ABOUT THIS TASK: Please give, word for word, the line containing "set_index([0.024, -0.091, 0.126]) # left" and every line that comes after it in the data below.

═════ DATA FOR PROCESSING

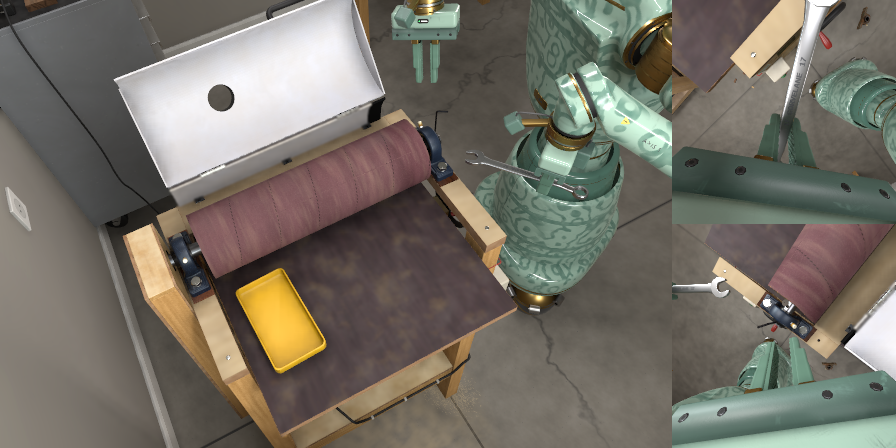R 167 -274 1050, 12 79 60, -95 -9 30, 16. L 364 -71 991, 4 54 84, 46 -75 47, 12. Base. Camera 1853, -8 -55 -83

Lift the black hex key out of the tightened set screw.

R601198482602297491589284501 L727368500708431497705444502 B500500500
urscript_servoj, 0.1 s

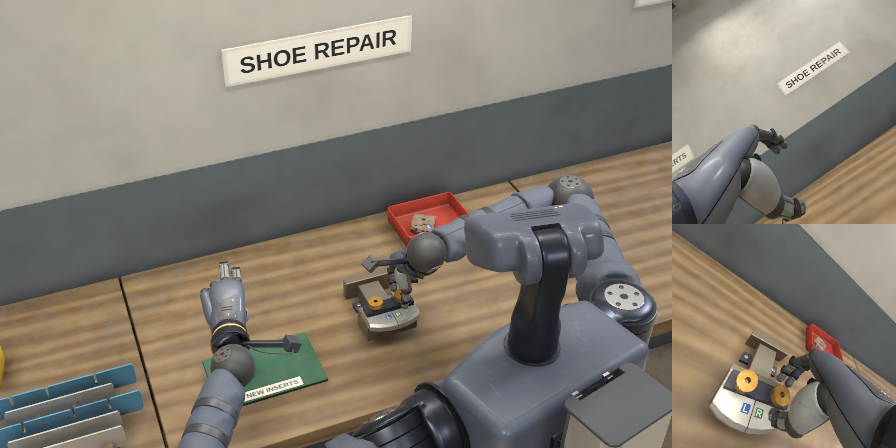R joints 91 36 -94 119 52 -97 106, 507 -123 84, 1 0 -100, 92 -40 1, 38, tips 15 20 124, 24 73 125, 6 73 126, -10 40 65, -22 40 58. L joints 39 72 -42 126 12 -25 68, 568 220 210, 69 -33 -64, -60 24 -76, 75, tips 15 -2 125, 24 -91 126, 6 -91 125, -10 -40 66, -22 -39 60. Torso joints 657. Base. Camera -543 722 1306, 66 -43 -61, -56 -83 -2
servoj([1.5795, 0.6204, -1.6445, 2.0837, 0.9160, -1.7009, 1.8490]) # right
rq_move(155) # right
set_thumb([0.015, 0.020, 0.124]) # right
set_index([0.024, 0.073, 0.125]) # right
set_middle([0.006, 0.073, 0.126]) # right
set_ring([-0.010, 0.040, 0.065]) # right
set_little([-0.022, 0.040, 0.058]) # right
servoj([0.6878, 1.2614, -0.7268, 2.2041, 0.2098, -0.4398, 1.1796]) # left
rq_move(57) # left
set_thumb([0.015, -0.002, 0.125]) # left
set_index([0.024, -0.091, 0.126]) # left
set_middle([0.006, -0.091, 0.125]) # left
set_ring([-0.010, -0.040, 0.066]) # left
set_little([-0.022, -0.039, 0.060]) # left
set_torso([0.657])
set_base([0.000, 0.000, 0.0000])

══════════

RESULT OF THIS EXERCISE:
set_index([0.024, -0.091, 0.126]) # left
set_middle([0.006, -0.091, 0.125]) # left
set_ring([-0.010, -0.040, 0.066]) # left
set_little([-0.022, -0.039, 0.060]) # left
set_torso([0.657])
set_base([0.000, 0.000, 0.0000])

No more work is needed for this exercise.